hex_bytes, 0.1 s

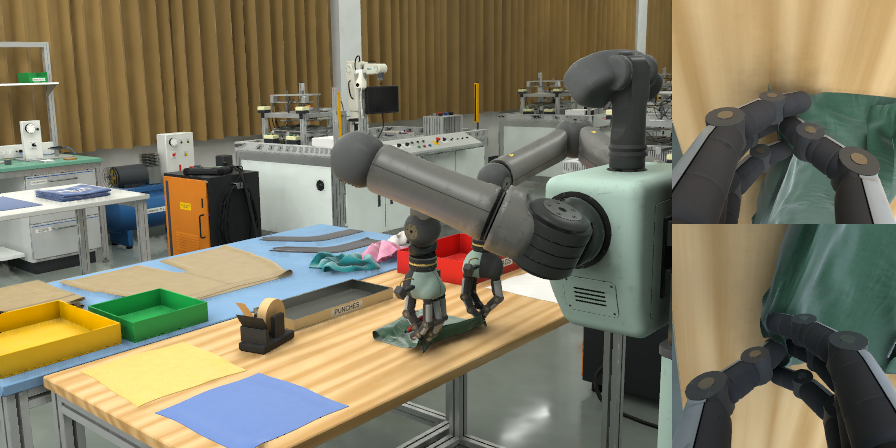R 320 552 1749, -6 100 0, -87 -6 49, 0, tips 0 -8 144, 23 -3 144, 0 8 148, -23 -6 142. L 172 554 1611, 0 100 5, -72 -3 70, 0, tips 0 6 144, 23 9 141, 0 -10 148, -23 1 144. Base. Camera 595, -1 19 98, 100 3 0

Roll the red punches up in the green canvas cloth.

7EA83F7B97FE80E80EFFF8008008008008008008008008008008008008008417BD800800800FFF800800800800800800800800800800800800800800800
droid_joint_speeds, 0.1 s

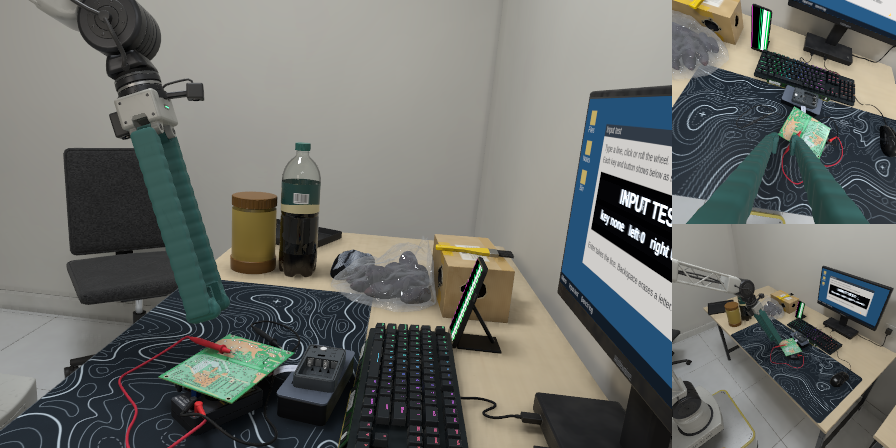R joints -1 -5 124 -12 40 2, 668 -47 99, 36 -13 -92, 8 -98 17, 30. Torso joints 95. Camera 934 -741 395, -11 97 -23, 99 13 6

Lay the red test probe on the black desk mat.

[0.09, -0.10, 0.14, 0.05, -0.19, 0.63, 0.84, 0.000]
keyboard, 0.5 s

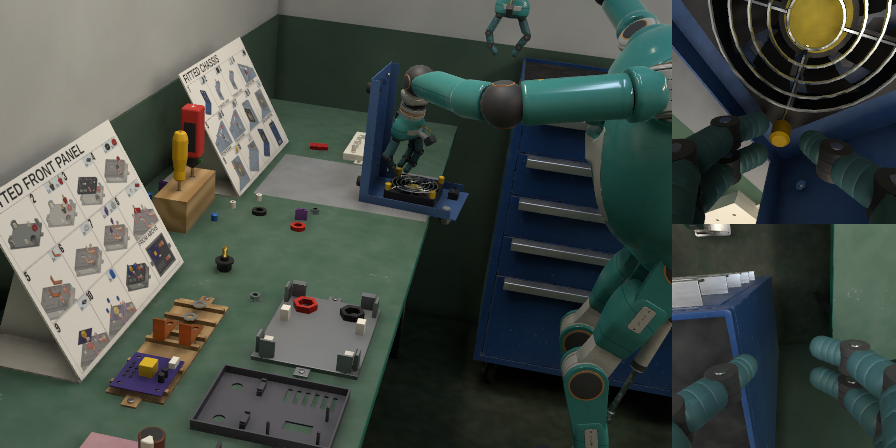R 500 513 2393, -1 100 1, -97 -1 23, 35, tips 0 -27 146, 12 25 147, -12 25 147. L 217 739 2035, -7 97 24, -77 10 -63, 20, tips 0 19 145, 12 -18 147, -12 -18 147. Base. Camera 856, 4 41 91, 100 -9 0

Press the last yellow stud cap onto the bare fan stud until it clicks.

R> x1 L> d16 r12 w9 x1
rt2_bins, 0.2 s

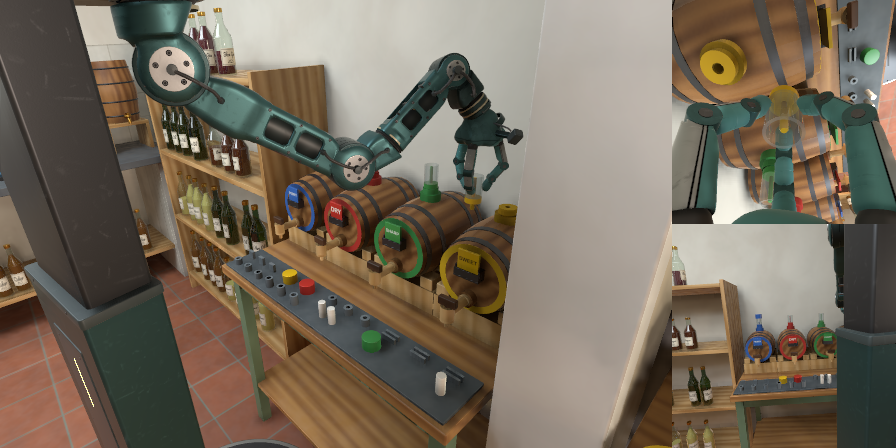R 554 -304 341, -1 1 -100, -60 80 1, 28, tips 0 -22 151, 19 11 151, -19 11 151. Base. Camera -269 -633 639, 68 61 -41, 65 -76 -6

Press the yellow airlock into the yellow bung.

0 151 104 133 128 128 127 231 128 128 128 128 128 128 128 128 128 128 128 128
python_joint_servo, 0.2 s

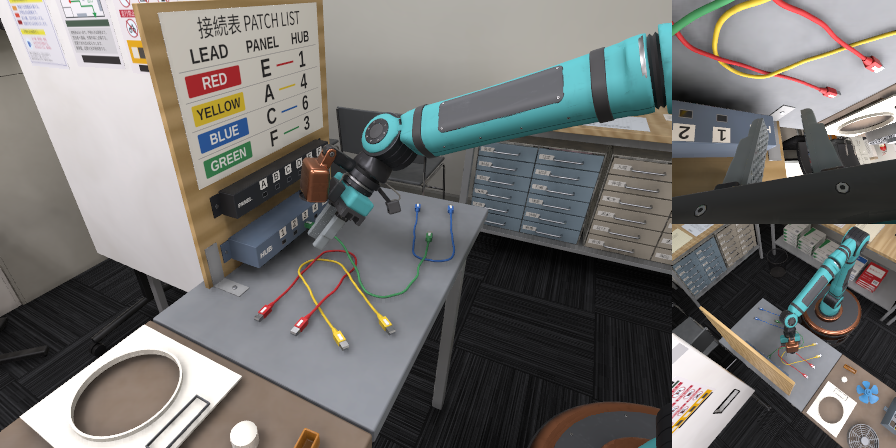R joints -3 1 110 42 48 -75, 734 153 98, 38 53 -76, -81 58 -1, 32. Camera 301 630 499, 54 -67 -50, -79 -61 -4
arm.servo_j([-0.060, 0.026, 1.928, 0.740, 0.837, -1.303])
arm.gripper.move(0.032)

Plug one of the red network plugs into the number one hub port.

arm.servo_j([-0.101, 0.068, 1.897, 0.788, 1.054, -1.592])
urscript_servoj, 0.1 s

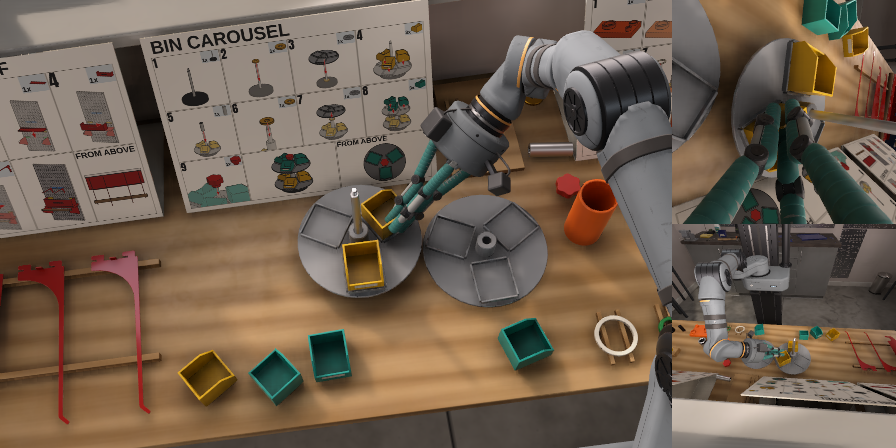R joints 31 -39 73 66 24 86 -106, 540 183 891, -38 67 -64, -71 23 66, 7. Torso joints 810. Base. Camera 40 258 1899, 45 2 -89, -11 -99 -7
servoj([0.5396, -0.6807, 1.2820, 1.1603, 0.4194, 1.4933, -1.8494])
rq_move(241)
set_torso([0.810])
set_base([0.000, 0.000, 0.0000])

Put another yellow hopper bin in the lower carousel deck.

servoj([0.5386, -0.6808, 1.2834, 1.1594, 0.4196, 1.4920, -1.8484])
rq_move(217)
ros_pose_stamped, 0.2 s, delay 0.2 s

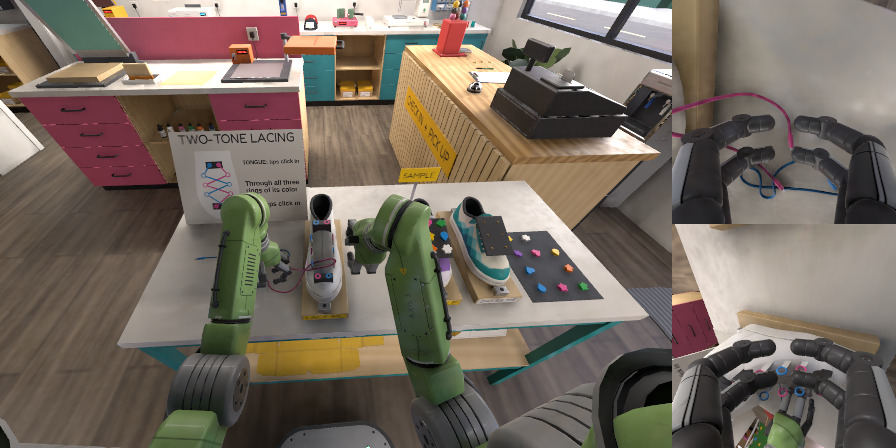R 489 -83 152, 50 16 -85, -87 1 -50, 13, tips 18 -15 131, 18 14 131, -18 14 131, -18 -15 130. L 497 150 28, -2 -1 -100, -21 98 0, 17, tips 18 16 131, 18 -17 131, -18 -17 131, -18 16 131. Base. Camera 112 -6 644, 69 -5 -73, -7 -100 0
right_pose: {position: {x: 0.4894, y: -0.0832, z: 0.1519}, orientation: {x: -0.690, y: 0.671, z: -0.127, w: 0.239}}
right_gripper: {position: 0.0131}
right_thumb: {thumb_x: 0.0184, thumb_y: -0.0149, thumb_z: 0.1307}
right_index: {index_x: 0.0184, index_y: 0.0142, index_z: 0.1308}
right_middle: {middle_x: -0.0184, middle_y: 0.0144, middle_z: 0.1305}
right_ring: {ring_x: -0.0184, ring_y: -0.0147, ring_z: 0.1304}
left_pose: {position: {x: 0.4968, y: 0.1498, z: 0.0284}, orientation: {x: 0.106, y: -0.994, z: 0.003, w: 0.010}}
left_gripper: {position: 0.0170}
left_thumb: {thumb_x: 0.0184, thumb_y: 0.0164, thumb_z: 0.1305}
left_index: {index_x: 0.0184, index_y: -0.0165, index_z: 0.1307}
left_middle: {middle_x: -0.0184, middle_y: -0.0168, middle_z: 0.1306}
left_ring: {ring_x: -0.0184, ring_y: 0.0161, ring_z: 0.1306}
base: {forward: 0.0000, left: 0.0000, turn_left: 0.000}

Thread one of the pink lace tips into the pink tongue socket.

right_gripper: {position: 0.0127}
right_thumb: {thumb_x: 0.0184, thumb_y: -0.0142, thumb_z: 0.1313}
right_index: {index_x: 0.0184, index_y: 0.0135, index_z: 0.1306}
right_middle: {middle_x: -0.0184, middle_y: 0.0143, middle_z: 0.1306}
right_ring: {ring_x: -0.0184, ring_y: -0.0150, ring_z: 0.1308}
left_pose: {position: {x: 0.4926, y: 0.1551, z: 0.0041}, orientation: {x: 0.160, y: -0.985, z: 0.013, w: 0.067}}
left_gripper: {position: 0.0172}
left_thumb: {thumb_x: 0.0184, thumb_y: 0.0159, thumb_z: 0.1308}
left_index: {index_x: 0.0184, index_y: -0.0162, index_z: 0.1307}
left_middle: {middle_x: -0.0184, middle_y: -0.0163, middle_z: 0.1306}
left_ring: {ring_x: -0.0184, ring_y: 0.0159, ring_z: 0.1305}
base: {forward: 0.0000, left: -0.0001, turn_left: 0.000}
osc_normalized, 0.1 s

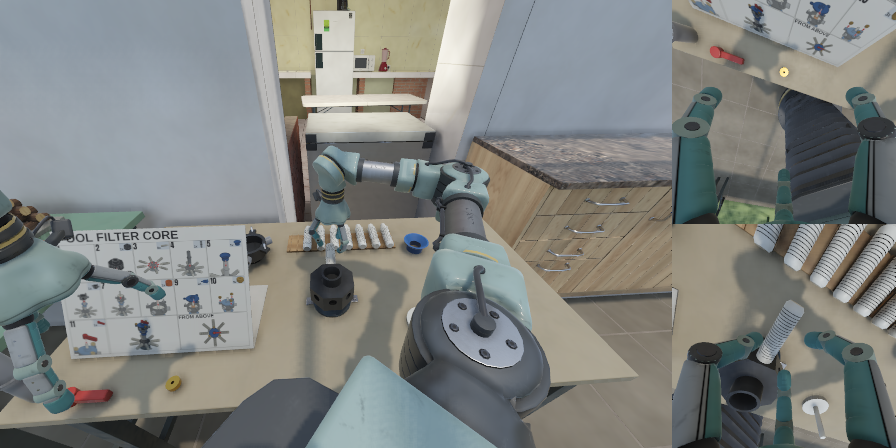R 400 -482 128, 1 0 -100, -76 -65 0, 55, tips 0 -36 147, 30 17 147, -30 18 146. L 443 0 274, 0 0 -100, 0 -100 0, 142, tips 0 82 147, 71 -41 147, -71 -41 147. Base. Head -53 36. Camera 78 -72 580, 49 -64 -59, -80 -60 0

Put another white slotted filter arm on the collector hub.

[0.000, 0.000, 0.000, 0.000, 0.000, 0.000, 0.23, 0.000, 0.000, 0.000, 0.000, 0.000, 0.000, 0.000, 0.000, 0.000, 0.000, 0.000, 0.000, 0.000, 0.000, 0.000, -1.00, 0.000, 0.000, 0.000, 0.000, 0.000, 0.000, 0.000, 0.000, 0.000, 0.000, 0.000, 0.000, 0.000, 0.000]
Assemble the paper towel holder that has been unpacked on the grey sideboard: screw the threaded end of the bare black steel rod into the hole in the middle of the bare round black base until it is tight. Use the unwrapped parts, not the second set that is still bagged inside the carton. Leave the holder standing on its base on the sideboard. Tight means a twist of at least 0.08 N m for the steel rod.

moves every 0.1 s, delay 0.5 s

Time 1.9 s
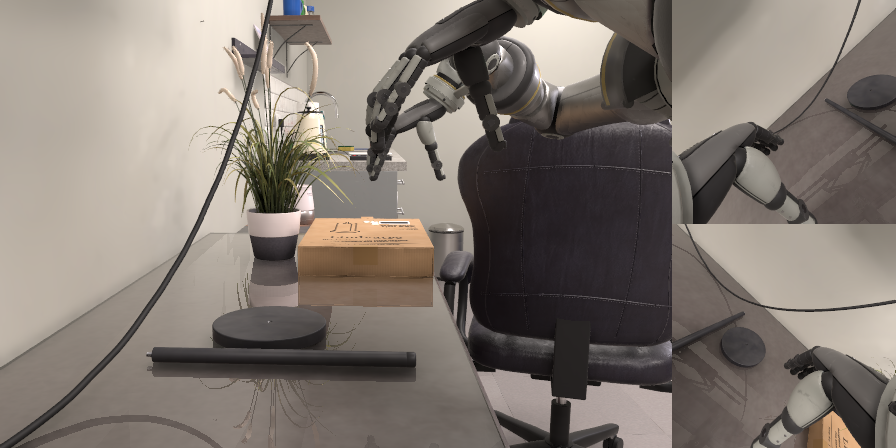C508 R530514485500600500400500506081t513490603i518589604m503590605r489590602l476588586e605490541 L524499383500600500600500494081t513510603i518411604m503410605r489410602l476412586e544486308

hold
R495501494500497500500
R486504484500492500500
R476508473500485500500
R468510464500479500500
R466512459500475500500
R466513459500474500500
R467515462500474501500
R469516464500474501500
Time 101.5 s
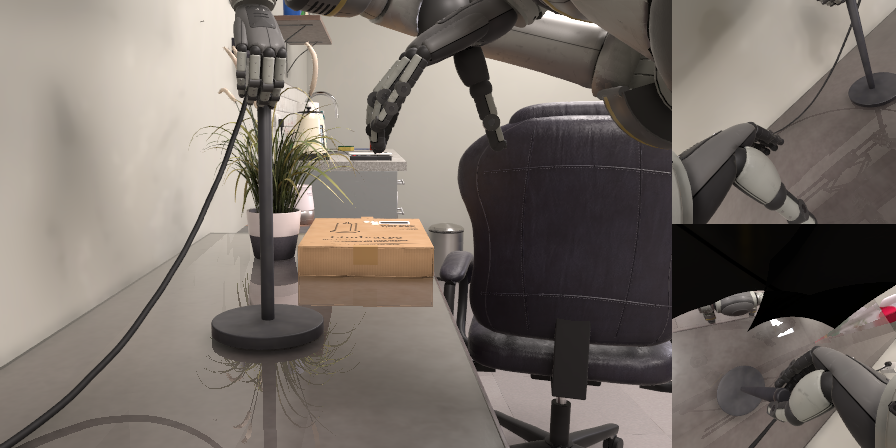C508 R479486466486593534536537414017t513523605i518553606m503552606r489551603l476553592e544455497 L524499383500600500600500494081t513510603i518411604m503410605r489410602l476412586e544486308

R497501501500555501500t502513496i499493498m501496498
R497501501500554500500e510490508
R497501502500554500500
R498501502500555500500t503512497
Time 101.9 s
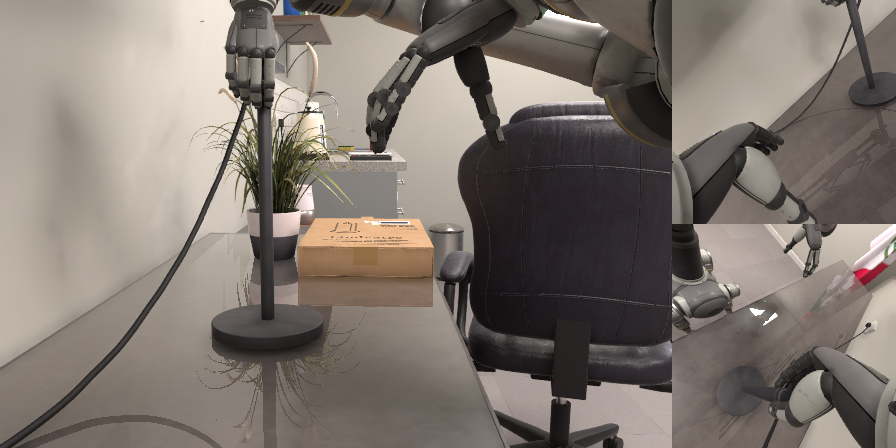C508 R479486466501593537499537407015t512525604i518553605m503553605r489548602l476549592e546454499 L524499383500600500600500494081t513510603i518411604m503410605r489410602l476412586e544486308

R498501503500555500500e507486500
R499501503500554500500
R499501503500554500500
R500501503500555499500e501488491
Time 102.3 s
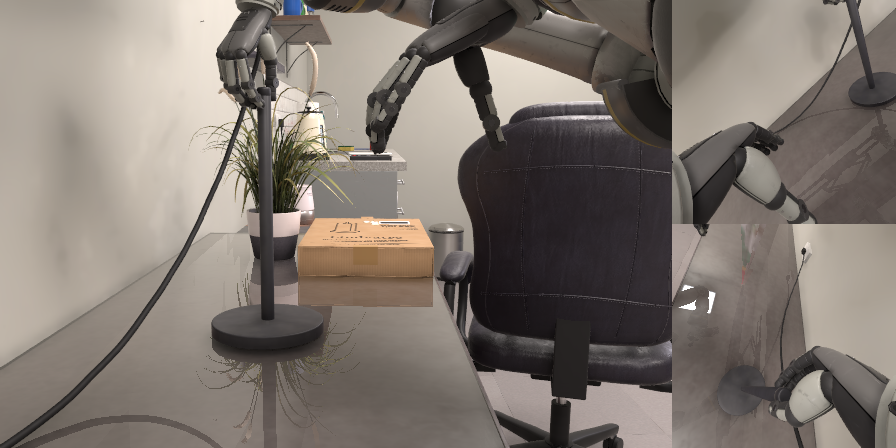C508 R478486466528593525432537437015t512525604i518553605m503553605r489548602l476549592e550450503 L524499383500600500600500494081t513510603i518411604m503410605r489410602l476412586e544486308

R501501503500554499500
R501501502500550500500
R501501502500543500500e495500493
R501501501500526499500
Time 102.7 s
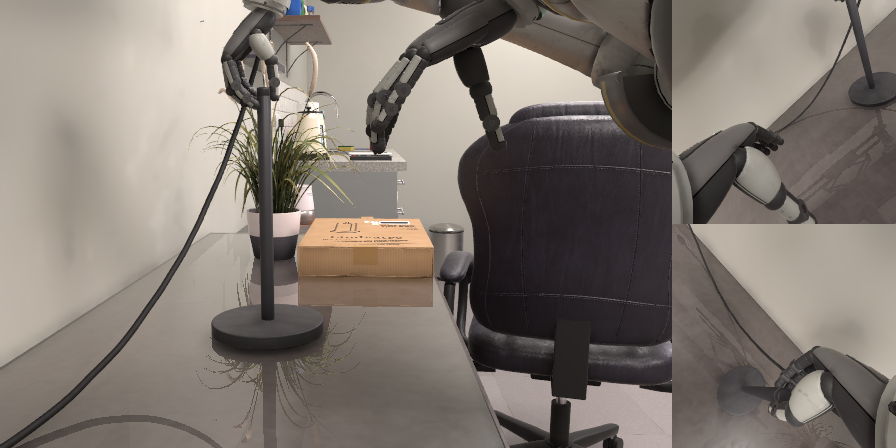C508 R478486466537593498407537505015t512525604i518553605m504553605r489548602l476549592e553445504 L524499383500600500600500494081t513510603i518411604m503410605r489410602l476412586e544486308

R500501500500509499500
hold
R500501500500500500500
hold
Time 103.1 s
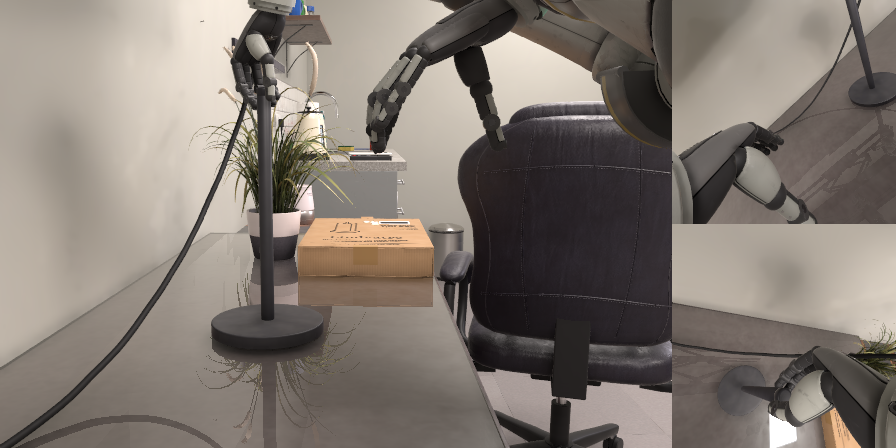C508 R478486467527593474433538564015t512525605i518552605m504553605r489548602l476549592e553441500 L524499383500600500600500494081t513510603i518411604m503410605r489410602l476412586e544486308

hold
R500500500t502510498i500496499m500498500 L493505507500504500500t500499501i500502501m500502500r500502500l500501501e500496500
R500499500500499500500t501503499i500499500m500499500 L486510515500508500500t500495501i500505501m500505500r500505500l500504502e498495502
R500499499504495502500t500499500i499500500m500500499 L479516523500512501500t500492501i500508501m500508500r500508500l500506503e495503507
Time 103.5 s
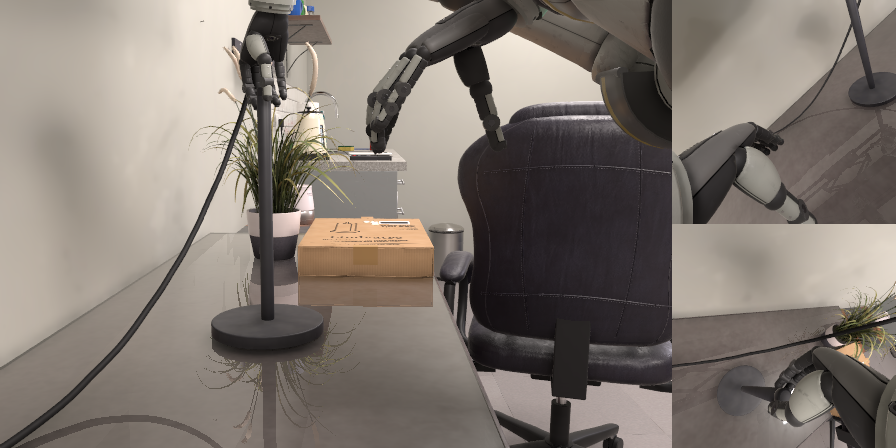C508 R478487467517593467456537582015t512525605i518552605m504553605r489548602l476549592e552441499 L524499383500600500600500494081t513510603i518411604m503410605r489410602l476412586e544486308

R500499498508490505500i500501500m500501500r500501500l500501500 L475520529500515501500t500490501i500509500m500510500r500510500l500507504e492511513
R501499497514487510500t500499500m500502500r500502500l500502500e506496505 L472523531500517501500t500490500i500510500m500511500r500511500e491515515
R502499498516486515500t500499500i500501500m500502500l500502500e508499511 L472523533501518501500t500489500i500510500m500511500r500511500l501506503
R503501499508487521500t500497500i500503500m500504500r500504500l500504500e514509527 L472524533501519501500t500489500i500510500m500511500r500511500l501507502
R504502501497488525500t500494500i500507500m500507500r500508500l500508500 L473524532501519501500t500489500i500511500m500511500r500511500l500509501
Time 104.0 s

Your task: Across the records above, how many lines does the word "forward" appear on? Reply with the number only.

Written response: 2